Vielmehr dreht sich jetzt alles um andere unterscheidende, Identität stiftende Merkmale. Es geht jetzt mehr darum, sich mit den Produkten, die man benutzt, gut zu fühlen. Dinge zu kaufen, die der eigenen Persönlichkeit entsprechen oder dem Bild, was man von sich hat.

mm.de: Und was macht gutes Interface-Design dabei aus?

van Dok: Es funktioniert einfach intuitiv, ist quasi nicht wahrnehmbar und hindert einen nicht daran, das zu machen, was man will. Und es gibt noch eine ganze Menge Produkte, die genau das tun.

mm.de: Fällt Ihnen ein Beispiel für ein völlig gescheitertes Interface-Design ein?

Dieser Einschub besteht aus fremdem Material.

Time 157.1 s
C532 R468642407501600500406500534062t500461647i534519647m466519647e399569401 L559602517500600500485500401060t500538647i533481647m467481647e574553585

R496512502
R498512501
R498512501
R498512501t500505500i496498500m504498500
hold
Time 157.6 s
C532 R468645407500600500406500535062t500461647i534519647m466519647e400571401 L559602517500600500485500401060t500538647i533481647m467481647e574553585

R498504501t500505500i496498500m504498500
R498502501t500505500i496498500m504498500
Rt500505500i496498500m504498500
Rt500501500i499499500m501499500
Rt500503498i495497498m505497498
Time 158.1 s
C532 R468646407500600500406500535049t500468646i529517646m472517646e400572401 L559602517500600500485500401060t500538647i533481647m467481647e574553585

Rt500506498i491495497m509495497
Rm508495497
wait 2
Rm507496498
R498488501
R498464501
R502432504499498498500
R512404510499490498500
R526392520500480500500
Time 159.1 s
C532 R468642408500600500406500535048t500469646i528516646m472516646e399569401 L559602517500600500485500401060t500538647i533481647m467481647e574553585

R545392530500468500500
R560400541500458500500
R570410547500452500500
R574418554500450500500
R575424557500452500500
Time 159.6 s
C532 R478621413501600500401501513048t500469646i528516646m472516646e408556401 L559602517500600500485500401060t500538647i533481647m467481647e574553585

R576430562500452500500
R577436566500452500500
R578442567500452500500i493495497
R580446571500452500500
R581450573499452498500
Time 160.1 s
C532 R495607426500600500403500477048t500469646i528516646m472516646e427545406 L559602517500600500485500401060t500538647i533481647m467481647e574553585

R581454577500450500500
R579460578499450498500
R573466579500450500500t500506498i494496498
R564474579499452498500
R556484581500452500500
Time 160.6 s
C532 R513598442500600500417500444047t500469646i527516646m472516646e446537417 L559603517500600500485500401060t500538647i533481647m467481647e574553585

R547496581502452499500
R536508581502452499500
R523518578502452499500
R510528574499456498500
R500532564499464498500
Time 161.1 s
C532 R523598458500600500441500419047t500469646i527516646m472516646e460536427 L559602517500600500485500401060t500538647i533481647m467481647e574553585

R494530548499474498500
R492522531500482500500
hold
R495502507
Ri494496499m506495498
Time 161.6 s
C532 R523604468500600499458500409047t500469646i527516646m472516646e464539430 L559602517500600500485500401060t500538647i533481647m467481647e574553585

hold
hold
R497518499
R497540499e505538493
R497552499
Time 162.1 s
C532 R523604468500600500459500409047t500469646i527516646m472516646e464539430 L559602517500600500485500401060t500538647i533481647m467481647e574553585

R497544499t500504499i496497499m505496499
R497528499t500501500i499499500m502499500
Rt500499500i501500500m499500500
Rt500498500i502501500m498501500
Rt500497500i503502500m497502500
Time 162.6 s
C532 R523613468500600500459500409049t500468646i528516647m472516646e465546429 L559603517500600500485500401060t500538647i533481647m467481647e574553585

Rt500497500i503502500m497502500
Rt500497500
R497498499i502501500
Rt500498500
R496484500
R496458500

van Dok: Ja, ein gutes Beispiel sind Bürotelefone. Die sind einfach unmöglich zu gebrauchen. Sie haben eine Unmenge Anzahl von Funktionen - von der Mailbox bis zur Rufnummernunterdrückung. Aber zeigen Sie mir einen Nutzer, der bei so einem Telefon durchblickt und die ganzen Funktionen im Alltag auch wirklich nutzen kann. Oder nehmen wir die Technik in modernen Autos. Kaum ein Hersteller überprüft, ob die ganzen Spielereien bei den Autofahrern tatsächlich ankommen.

mm.de: Wenn Sie einen Blick in die Zukunft wagen. Wie stellen Sie sich die Zukunft des guten alten Handys vor?

van Dok: Das ist schwer zu beantworten. Überlegen Sie mal, wie ein Mobiltelefon noch vor zehn Jahren aussah. Die Industrie hat sich in einem atemberaubenden Tempo entwickelt. Und man hätte eine ganze Menge Vorstellungskraft gebraucht, um vorherzusehen, wo wir heute stehen.

Ich könnte mir vorstellen, dass wir uns von der traditionellen Formgebung wegbewegen werden und die Geräte flexiblere Formen annehmen, formbarer und vielleicht auch textiler werden. Denkbar wären beispielsweise in Jackenkragen integrierte Telefone oder Handhelds, die man wie eine Kette um den Hals oder als Armband tragen kann.